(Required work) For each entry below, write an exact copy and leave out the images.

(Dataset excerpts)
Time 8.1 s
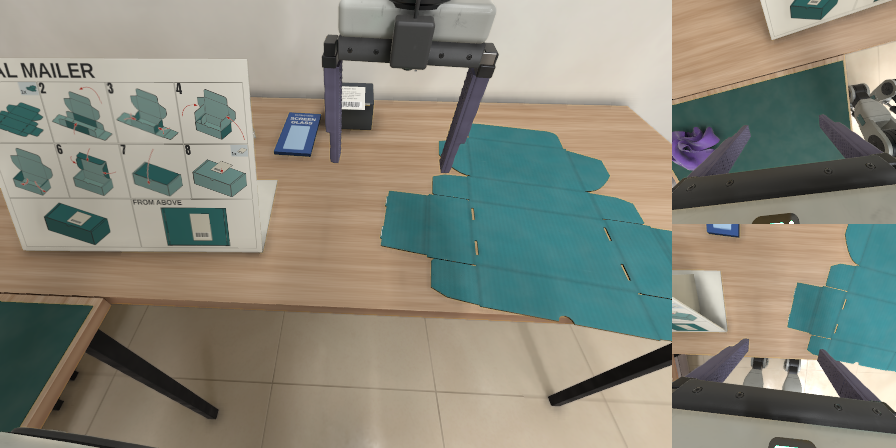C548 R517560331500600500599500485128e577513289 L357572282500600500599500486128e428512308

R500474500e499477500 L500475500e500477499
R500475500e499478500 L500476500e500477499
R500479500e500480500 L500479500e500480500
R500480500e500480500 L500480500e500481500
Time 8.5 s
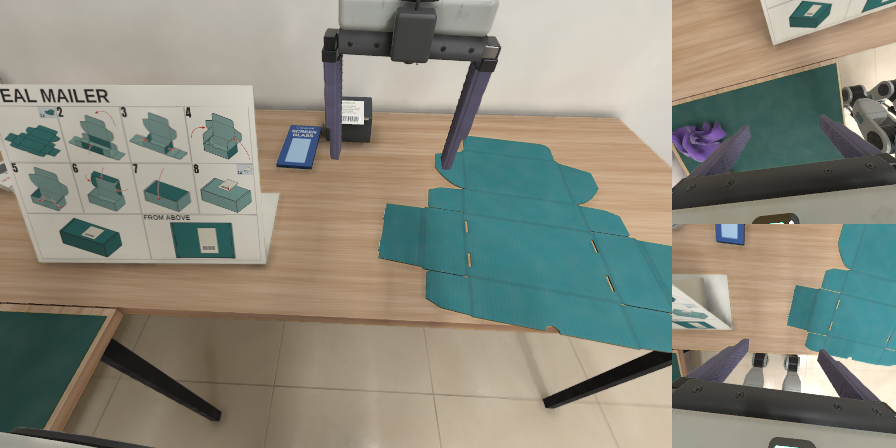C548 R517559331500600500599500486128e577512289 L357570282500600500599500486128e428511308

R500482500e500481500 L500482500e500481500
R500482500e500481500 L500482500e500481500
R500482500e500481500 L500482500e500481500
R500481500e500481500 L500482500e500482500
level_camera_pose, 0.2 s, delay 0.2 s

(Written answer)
Time 8.1 s
C548 R517560331500600500599500485128e577513289 L357572282500600500599500486128e428512308

R500474500e499477500 L500475500e500477499
R500475500e499478500 L500476500e500477499
R500479500e500480500 L500479500e500480500
R500480500e500480500 L500480500e500481500
Time 8.5 s
C548 R517559331500600500599500486128e577512289 L357570282500600500599500486128e428511308

R500482500e500481500 L500482500e500481500
R500482500e500481500 L500482500e500481500
R500482500e500481500 L500482500e500481500
R500481500e500481500 L500482500e500482500
level_camera_pose, 0.2 s, delay 0.2 s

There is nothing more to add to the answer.